Poussé dans ses derniers retranchements, Max s’empressa de changer de sujet.
— Victoria a reconnu Sébastien Vioget. Comment sait-elle qui il est ?
Eustacia haussa un sourcil surpris.
— Voilà qui est intéressant. Je ne serais pas étonnée qu’elle ait découvert en même temps l’existence de Sébastien Vioget et ce qu’elle sait du livre et de sa protection magique. Mais ce qui m’inquiète le plus, c’est la présence de Vioget à Redfield Manor.
— Et moi, c’est le fait qu’il n’ait pas cherché à m’empêcher de toucher le livre, répondit Max avec sarcasme. Au contraire même, on aurait dit qu’il en bavait d’envie.
— Il est regrettable que vous ne puissiez pas conclure une alliance avec lui. Cela pourrait nous être bénéfique. Mais peut-être Victoria voudra-t-elle bien s’en charger.
Avant que Max ait pu répondre, Eustacia aborda un autre sujet tout aussi déplaisant.
— Comment va votre cou ?
Il se surprit à tâter instinctivement la vieille morsure qui puisait une douleur sourde et continue dans son cou depuis la veille.
— La douleur s’est réveillée, vous vous en doutez, après les événements de ces derniers jours.
— Je pourrais vous donner un onguent, proposa Eustacia gentiment, comme si elle parlait à un enfant.

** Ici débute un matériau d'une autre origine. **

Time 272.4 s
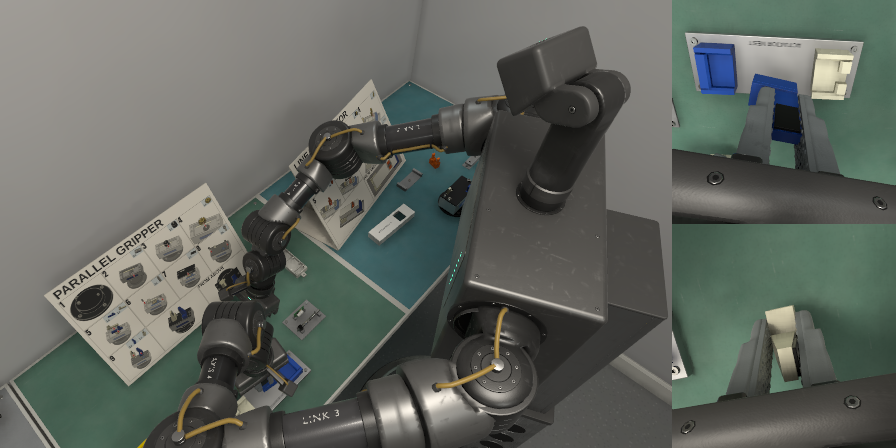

Pourquoi souffrir inutilement ?
— Non, ce n’est rien.
Il allait ajouter autre chose, mais Kritanu ouvrit la porte et fit entrer Wayren.
— Toutes mes félicitations ! Eustacia et Maximilian, s’exclama la blonde bibliothécaire avec un sourire radieux.
Puis elle les étreignit tour à tour pour les congratuler, les enveloppant de ses longues manches médiévales qui descendaient jusqu’à terre.
— Vous avez réussi à récupérer le livre ! Et avec quelle rapidité !
— Oui, nous avons eu beaucoup de chance, concéda Max.
— Et votre morsure ? s’enquit Wayren en lui décochant le même regard inquiet qu’Eustacia.
— Elle est sensible, reconnut-il.
La porte s’ouvrit à nouveau et Kritanu fit entrer une deuxième visiteuse
— Victoria, naturellement. Max tourna la tête dans sa direction et lança :
— Ah, la voilà... seule ? Vous n’avez pas amené votre chère moitié avec vous, Victoria ?
— Non, Phillip est sincèrement désolé, mais il est trop occupé à choisir la cravate qu’il va porter pour le mariage, répondit-elle d’une voix de miel.
Max se mordit la lèvre pour réprimer un sourire surpris. Force lui était de reconnaître qu’elle ne manquait pas d’à-propos.
Il prit place dans son fauteuil favori, non loin de la desserte sur laquelle Kritanu avait disposé la bouteille de cognac. Son regard croisa celui d’Eustacia, qui n’avait manifestement pas apprécié le ton sarcastique de sa remarque.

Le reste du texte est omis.